Visi pariwisata perlu dimasyarakatkan
Visi pariwisata dalam hal pemberitaan di media masa memang perlu dimasyarakatkan. Dengan catatan tetap menghargai dan menjaga nama kebebasan pers yang ada. Apakah memang berita dan informasi yang di sajikan selama ini benar-benar menjadi harapan yang digemari oleh publik pembacanya? Hal inilah yang perlu dikaji lebih dalam lagi. Pemahaman keterkaitan antara dunia pariwisata terhadap aspek-aspek yang melingkupinya, misalnya sektor perhotelan, perjalanan wisata(travel), kerajinan, objek wisata, serta berbagai rantai lainya yang notabene mendukung dan banyak menguntungkan kehidupan di sektor pariwisata, adalah tugas yang cukup berat dalam mengedepankan publik dan pers.
Saya percaya, masih banyak nuansa kearifan dikalangan pers untuk tidak menonjolkan berita atau tulisan yang membuat wisatawan merasa enggan dan takut. Apabila ada sifat pengertian antara perilaku masyarakat dan penyajian di media masa, alangkah indahnya situasi kebebasan pers ini yang bisa teraplikasikan dalam mendorong kebangkitan kembali sektor pariwisata yang sekarang sudah terbilang ‘koma’ ini.
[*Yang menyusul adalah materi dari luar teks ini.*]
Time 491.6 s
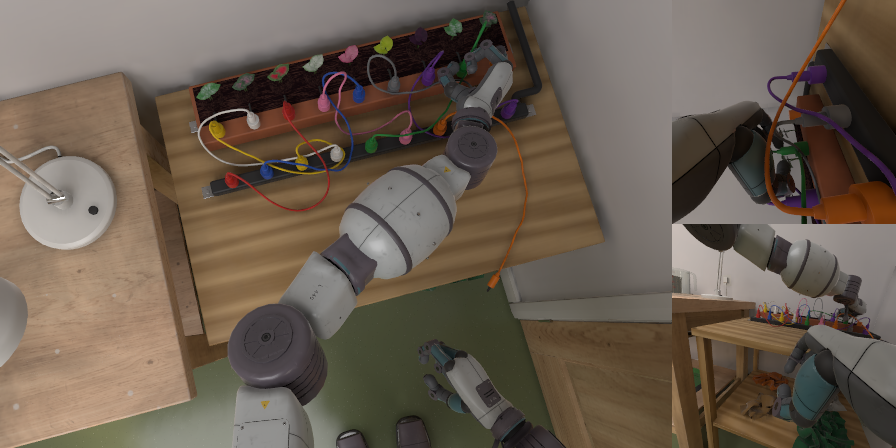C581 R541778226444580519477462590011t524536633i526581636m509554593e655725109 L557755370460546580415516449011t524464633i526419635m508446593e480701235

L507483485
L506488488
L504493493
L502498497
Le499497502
Sektor pariwisata adalah sektor andalan yang bisa berpacu dengan cepat. Misalkan saja banyak pengusaha, khususnya sektor riil mengalami keterpurukan. Bahkan, banyak investasi asing masih menunggu sesudah pemilu untuk masuk ke indonesia. Hal apakah yang dapat di lakukan? Untuk tetap menjaga perputaran roda perekonomian di negeri ini, hanya sektor pariwisata yang bisa diandalkandan dengan cepat dapat bergolak. Karena modal dan basis nya sudah ada. Ibaratnya kereta ,kuda dan andongnya sudah ada. Tinggal menunggu kusirnya. Namun kalau kusirnya tidak punya tenaga untuk menjalankan kereta ini, ya tidak akan berjalan. Sekalipun jalan, akan tidak sesuai harapan.
Tulisan sejuk ini bernuansa visi pariwisata sekaligus berfungsi sebagai penangkal atau perisai dari pemberitahuan yang vulgar, galak, dan bernuansa provokasi dari media masa asing. Tak dapat di sangkal lagi, kendati berat, kita harus mencoba memikirkan dan mengaplikasikan perpaduan antara kebebasan pers dengan visi pariwisata demi kepentingan secara nasional dan internasional.